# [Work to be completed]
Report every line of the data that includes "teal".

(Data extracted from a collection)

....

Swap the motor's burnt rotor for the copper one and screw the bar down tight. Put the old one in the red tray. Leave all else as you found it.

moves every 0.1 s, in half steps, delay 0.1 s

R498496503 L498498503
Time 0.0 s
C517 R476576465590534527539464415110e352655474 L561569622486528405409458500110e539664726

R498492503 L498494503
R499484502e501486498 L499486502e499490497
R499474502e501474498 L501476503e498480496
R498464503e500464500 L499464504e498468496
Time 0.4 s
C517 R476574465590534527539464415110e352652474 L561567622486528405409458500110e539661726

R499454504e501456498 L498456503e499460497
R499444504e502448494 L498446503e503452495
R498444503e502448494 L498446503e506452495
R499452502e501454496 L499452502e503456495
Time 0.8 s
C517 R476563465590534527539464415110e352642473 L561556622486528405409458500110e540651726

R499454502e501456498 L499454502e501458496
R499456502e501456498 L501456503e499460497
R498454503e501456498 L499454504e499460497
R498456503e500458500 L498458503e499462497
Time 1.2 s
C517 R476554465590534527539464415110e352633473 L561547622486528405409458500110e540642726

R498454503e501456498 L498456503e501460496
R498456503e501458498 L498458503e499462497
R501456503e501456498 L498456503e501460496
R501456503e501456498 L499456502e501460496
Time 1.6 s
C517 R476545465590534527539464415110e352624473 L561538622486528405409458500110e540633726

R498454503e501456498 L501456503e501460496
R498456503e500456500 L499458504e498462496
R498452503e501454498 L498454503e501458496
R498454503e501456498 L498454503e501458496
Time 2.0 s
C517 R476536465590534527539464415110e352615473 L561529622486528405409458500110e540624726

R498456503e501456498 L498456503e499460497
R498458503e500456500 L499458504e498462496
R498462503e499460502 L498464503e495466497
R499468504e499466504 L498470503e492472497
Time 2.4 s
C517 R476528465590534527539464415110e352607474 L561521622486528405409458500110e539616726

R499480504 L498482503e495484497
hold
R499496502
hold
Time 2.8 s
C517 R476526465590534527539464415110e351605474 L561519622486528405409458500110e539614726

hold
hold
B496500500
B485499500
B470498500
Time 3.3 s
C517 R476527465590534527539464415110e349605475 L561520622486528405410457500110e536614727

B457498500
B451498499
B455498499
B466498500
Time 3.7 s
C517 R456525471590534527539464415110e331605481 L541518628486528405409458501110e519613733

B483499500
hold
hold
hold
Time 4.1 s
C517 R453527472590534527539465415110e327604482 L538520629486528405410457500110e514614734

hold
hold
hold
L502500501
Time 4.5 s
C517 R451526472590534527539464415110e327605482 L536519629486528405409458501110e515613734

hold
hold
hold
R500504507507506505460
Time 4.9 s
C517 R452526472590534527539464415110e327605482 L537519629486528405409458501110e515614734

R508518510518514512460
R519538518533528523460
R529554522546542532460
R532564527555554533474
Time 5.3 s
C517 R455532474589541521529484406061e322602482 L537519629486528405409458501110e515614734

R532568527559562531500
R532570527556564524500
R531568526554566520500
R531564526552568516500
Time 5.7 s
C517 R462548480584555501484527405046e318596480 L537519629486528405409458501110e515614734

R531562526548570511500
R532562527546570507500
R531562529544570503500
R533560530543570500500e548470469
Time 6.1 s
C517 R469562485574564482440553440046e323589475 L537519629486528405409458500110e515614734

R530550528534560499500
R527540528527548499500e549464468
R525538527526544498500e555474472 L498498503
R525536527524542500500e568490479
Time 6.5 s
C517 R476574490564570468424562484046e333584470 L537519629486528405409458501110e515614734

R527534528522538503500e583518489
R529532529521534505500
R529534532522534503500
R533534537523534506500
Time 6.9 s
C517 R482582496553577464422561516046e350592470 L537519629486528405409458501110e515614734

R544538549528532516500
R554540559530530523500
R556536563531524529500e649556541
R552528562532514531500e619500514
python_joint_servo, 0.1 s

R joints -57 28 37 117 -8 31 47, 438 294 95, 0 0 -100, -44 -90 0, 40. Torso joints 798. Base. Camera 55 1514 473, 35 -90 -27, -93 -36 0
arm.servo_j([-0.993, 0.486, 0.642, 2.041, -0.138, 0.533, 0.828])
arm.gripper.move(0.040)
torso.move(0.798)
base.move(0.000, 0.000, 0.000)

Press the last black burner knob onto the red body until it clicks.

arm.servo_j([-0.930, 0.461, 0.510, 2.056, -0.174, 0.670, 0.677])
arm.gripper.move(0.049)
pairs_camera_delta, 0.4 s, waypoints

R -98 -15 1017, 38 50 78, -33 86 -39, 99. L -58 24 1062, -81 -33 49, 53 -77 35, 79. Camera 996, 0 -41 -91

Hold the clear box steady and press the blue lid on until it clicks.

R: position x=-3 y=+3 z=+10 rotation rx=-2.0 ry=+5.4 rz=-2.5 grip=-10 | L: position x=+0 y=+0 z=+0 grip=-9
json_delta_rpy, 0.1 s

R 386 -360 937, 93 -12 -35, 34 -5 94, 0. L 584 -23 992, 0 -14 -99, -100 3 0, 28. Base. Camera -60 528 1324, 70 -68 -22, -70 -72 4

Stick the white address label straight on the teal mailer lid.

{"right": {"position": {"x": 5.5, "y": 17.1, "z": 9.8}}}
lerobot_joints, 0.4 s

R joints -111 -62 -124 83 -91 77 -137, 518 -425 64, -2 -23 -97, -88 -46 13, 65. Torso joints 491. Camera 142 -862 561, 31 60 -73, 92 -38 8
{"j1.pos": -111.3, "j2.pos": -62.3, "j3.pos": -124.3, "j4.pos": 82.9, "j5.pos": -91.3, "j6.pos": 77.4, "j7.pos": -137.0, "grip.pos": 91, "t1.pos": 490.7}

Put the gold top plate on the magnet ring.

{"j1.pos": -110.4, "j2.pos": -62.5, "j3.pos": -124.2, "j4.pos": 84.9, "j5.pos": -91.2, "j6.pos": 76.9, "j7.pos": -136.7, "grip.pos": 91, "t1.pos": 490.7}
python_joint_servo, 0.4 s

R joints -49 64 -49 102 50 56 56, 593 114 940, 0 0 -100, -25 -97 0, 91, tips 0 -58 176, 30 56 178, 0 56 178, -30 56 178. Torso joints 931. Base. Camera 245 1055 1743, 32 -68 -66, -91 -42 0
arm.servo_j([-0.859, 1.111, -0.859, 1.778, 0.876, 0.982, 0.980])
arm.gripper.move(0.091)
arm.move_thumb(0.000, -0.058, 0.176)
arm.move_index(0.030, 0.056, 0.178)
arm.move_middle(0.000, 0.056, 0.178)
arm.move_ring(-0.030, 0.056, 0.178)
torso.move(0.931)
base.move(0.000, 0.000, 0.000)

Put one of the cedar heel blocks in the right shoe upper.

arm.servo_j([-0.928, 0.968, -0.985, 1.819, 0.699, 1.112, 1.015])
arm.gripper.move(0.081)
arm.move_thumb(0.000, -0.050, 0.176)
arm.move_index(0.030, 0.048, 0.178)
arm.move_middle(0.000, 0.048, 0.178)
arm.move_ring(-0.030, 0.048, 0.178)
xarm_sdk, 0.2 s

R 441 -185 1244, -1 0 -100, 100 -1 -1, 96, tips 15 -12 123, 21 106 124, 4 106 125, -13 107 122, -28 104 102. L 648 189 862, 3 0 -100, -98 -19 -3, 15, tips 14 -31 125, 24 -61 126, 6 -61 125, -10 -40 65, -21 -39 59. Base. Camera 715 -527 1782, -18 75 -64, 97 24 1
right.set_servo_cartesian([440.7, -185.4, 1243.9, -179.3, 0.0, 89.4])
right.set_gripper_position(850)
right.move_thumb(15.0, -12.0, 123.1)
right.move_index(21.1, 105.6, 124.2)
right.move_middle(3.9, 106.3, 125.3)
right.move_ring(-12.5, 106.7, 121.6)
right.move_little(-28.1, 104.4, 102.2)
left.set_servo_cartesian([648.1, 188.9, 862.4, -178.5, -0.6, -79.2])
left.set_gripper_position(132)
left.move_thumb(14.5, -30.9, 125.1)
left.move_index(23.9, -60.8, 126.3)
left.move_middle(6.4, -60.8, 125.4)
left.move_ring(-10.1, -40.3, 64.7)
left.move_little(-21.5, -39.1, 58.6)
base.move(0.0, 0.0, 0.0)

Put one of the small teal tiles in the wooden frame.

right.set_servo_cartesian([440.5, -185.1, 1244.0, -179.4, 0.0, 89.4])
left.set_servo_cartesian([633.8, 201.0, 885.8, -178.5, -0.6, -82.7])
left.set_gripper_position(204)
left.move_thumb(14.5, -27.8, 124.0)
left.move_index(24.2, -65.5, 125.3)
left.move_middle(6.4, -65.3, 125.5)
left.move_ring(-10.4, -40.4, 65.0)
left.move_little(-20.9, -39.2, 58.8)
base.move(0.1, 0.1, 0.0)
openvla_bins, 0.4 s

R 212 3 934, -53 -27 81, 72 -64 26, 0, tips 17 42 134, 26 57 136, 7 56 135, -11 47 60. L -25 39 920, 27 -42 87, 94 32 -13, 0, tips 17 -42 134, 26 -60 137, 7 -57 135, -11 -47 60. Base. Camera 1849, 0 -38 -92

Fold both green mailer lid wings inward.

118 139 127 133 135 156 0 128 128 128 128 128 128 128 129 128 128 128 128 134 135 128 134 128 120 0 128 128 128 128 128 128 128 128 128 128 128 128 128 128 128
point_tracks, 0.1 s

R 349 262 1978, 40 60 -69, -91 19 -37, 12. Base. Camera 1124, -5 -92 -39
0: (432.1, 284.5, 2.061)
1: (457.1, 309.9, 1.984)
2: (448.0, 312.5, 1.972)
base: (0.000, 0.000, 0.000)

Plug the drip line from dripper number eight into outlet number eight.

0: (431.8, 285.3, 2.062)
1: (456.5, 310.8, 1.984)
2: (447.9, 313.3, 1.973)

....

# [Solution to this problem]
Stick the white address label straight on the teal mailer lid.
Put one of the small teal tiles in the wooden frame.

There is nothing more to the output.